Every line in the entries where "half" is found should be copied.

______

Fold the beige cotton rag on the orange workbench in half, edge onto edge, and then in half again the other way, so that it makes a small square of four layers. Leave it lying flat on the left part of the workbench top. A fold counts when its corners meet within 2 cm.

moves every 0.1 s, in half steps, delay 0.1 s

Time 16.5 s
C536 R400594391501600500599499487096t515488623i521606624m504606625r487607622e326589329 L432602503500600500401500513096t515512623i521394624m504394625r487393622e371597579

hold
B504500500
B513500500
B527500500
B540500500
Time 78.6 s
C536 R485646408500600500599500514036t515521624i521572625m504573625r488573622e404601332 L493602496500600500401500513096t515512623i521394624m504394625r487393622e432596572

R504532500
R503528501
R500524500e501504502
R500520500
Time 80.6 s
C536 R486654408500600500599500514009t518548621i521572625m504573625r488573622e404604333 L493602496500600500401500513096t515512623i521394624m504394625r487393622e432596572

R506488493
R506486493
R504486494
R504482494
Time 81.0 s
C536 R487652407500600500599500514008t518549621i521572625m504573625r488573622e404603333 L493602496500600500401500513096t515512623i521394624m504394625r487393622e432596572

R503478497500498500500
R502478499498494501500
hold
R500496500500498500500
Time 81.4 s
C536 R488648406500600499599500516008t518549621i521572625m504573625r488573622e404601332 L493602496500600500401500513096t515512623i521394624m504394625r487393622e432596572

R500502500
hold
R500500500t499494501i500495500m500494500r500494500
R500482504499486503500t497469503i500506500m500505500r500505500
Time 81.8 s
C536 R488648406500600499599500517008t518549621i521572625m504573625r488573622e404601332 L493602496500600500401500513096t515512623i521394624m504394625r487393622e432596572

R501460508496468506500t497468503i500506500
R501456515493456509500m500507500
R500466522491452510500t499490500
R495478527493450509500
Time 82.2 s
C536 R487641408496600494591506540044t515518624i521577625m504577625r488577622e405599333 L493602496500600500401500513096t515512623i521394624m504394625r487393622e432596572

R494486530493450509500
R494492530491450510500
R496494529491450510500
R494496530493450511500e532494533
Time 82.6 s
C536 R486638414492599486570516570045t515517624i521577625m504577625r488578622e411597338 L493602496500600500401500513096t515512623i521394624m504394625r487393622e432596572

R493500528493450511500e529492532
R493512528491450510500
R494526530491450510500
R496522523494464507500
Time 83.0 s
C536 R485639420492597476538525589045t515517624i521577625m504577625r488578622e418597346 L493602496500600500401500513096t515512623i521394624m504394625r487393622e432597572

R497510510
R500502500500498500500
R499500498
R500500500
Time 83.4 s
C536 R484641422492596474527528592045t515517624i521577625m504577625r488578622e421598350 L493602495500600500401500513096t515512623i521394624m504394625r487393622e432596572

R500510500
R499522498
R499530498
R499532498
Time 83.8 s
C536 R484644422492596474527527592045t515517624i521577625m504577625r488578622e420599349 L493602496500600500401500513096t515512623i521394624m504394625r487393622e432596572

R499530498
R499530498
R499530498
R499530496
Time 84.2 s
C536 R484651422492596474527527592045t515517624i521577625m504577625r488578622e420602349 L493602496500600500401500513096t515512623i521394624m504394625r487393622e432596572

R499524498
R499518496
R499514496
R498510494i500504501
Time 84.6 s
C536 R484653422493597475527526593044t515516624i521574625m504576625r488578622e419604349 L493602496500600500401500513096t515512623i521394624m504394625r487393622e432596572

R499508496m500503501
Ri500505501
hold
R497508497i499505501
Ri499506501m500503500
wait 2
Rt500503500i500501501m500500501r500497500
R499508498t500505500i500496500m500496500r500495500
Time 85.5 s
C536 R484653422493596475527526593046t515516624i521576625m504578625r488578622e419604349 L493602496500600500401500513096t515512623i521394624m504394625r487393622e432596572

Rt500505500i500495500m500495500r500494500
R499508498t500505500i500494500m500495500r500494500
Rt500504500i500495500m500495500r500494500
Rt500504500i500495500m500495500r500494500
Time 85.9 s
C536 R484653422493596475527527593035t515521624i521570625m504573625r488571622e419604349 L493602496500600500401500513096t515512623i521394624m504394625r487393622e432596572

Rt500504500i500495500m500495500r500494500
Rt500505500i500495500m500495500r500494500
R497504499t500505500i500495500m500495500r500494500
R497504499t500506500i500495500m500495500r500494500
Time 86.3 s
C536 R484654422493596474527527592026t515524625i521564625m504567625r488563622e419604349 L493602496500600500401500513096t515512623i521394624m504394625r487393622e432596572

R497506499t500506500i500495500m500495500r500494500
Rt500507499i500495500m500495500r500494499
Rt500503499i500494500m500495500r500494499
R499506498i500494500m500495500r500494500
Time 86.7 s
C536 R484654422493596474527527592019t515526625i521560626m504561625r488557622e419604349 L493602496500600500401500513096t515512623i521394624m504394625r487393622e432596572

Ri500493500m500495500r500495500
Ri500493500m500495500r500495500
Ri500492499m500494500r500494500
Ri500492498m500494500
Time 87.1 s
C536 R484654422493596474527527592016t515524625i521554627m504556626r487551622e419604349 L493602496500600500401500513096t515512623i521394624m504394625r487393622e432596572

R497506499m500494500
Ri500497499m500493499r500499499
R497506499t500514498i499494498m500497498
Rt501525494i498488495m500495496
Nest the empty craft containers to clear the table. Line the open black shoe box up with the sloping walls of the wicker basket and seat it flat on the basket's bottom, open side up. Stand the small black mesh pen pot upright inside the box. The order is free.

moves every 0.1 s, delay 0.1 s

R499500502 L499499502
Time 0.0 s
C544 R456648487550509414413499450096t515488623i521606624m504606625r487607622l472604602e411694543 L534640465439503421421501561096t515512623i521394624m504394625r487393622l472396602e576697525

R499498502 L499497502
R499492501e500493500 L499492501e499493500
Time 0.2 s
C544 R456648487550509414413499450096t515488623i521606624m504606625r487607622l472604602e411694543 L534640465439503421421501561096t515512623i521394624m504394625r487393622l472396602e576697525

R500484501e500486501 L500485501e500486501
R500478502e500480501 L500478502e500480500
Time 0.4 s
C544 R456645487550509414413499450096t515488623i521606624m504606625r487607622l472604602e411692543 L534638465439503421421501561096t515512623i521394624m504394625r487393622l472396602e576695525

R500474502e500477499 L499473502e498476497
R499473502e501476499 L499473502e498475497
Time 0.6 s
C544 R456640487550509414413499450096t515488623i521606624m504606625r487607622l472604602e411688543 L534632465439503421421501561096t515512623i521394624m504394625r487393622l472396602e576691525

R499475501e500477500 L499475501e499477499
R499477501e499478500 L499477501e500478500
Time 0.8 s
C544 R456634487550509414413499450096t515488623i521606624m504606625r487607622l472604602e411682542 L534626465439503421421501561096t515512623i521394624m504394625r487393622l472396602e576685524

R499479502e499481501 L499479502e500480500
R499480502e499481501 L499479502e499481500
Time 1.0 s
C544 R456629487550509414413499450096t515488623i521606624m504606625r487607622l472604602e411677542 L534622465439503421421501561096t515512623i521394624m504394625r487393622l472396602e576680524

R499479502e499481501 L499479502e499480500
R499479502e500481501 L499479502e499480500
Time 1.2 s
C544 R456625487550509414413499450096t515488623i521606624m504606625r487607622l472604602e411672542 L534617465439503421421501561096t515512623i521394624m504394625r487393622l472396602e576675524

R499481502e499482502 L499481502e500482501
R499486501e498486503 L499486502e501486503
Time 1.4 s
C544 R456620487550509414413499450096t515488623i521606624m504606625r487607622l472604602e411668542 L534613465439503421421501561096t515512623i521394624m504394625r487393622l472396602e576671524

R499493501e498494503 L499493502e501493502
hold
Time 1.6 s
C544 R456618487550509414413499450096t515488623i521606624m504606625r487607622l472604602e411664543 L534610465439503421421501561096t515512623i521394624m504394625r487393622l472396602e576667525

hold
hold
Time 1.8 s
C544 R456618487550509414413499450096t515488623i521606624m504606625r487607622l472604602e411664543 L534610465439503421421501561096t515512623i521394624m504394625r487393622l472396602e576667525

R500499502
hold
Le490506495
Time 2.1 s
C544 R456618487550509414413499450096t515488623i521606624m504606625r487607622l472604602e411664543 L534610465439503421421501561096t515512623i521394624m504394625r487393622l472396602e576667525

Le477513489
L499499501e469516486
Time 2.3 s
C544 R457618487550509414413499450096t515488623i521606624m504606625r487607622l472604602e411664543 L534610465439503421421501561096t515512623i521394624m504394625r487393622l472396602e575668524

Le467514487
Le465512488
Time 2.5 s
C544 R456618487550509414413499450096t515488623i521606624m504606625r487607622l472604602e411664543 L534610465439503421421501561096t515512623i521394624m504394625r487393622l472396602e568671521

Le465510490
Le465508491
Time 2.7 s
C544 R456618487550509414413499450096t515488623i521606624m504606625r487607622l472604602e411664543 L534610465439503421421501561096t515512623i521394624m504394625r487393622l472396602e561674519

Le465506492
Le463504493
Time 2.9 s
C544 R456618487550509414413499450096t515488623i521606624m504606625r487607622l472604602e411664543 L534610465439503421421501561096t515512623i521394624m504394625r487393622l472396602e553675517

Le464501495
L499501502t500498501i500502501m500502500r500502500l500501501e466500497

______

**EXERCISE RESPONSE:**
Fold the beige cotton rag on the orange workbench in half, edge onto edge, and then in half again the other way, so that it makes a small square of four layers. Leave it lying flat on the left part of the workbench top. A fold counts when its corners meet within 2 cm.
moves every 0.1 s, in half steps, delay 0.1 s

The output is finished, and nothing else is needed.